Maintaining the status quo
We have already had some positive movements and intent. At the end of December 2018, the UK and the US agreed the text of an agreement that will preserve the benefits of the existing EU-US Covered Agreement for UK firms. In addition, at the end of January, the UK and Switzerland signed a bilateral agreement on direct insurance (other than life assurance). This allows UK and Swiss firms to branch into each other’s jurisdiction with greater ease thanks to the mutual recognition of each other’s insurance regulations. However, both the US and Swiss agreements simply replicate what is already in existence; they make no attempt to deepen our trading relationships. The question is, shouldn’t the UK Government be more ambitious and aim for more than just the status quo?

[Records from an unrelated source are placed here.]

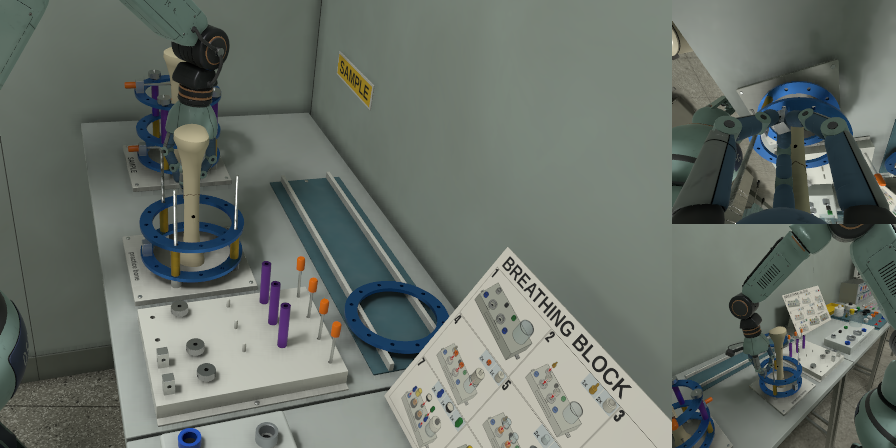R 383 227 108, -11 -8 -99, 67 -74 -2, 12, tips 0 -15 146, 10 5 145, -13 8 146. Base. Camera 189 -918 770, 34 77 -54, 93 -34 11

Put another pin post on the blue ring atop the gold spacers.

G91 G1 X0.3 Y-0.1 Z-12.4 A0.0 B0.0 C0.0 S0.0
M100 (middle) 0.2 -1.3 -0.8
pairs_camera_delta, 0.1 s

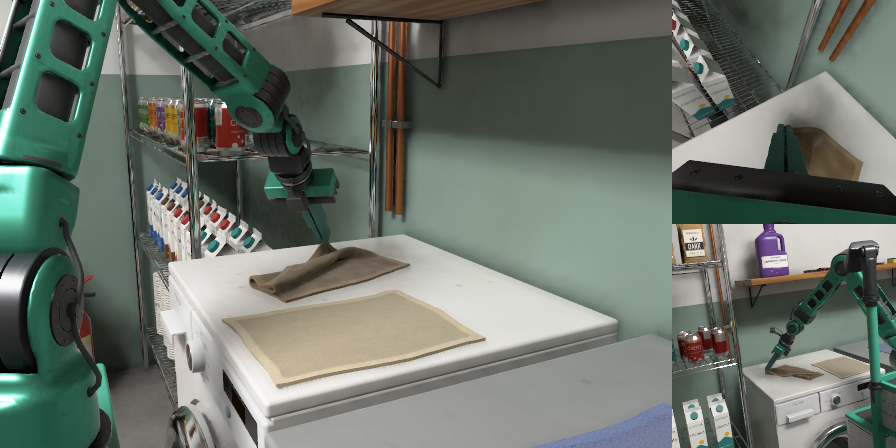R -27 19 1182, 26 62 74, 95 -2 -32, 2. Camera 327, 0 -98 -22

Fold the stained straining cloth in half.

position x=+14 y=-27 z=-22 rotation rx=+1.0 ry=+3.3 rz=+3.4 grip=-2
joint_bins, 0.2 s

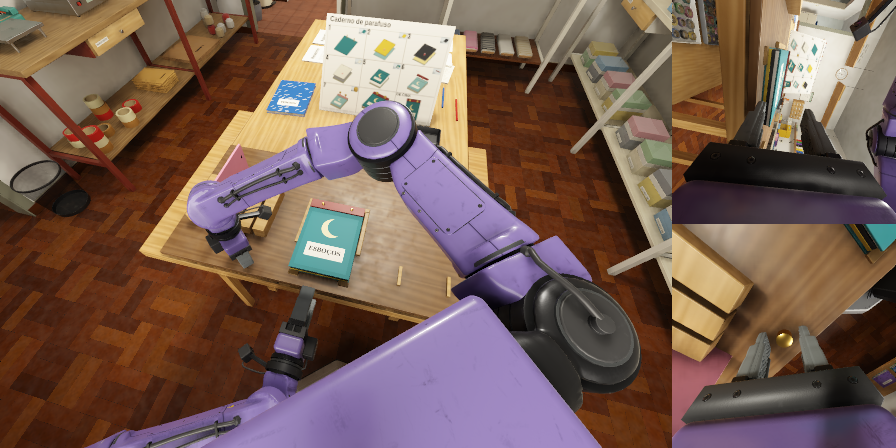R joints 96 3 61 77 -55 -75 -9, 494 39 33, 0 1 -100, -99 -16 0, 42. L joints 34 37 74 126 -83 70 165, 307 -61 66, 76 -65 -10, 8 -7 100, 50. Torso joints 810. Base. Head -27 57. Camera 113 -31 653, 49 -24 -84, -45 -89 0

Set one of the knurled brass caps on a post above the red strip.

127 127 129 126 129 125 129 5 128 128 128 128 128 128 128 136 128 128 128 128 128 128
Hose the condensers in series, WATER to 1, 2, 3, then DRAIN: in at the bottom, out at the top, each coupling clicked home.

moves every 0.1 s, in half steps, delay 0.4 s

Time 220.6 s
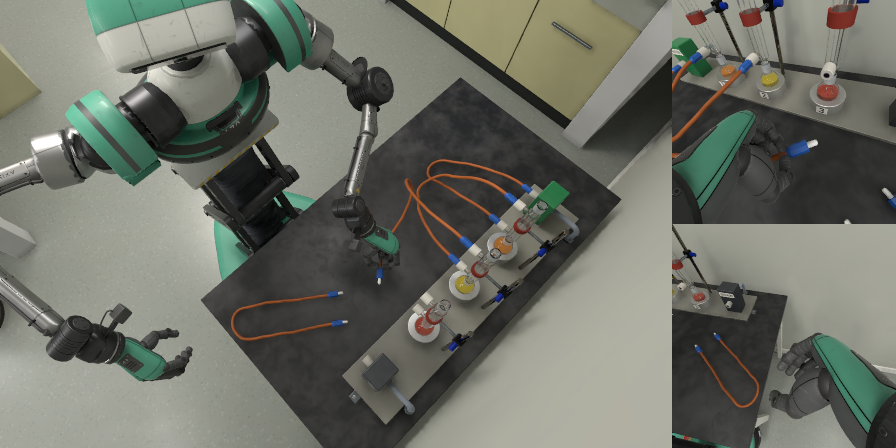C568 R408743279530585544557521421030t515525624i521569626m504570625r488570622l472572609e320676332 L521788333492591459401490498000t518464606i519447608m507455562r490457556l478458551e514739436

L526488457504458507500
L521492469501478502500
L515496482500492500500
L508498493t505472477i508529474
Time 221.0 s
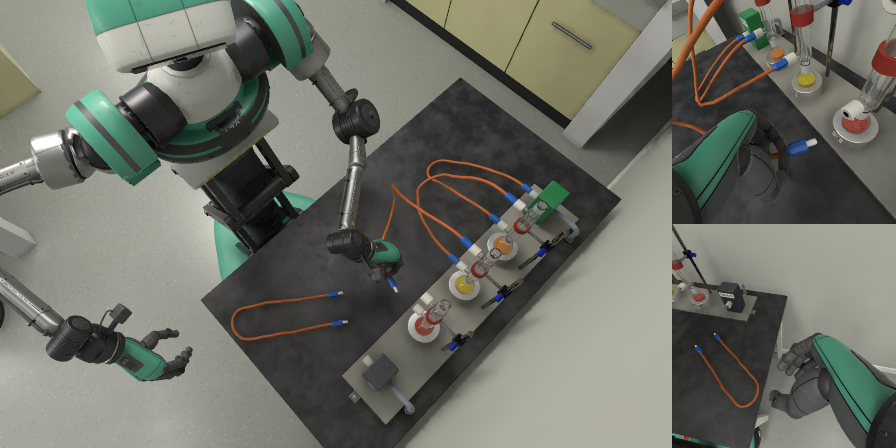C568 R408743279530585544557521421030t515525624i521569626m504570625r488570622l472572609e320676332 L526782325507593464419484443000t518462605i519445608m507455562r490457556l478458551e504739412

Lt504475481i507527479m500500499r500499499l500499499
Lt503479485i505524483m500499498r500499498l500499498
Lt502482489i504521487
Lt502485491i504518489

Building on sound foundations
There is still significant scope in the US to grow trade in direct insurance services, a view also expressed by the new LMA chairman Andrew Brooks during his interview with the Financial Times.

As part of a future agreement that could facilitate this the UK Government should consider how the National Association of Insurance Commissioners in the US could be encouraged to seek greater harmonisation of the definitions of “industrial risk”. This would be an important basis for developing greater mutual recognition between the US and UK concepts. Any client company that qualifies under the industrial risk exemption can procure insurance from a wider range of insurers without leaving the state or following surplus lines procedural requirements.

Similarly, the current UK-Swiss Agreement offers an opportunity for future growth. The Government can focus on the right of access for UK & Swiss (re)insurers into each other’s markets, regulator co-operation and joint supervision arrangements. This may sound overly ambitious, but the Swiss have already negotiated two bi-lateral financial services agreements with Liechtenstein and Germany. The principles behind these agreements and the precedents they set have the potential to be used in other sectors such as commercial insurance.

New ambitions
Of course, this is just the tip of the iceberg. There are many more opportunities for the Government to deepen trading relationships with other third countries, but of course one must always consider what countries will seek in return and how this impacts our domestic markets. However, it is encouraging to see that the Government is starting to reach out for input and to ask for direction over where their efforts should be focused. As an industry we must be ready to respond positively and collectively to their requests so that our message does not get lost or diluted by the swell of requests from asset managers and bankers. We must get out there, engage and be ready to promote our position as an industry that contributes over 25% to the City of London’s GDP – this is not the time to be shy and retiring!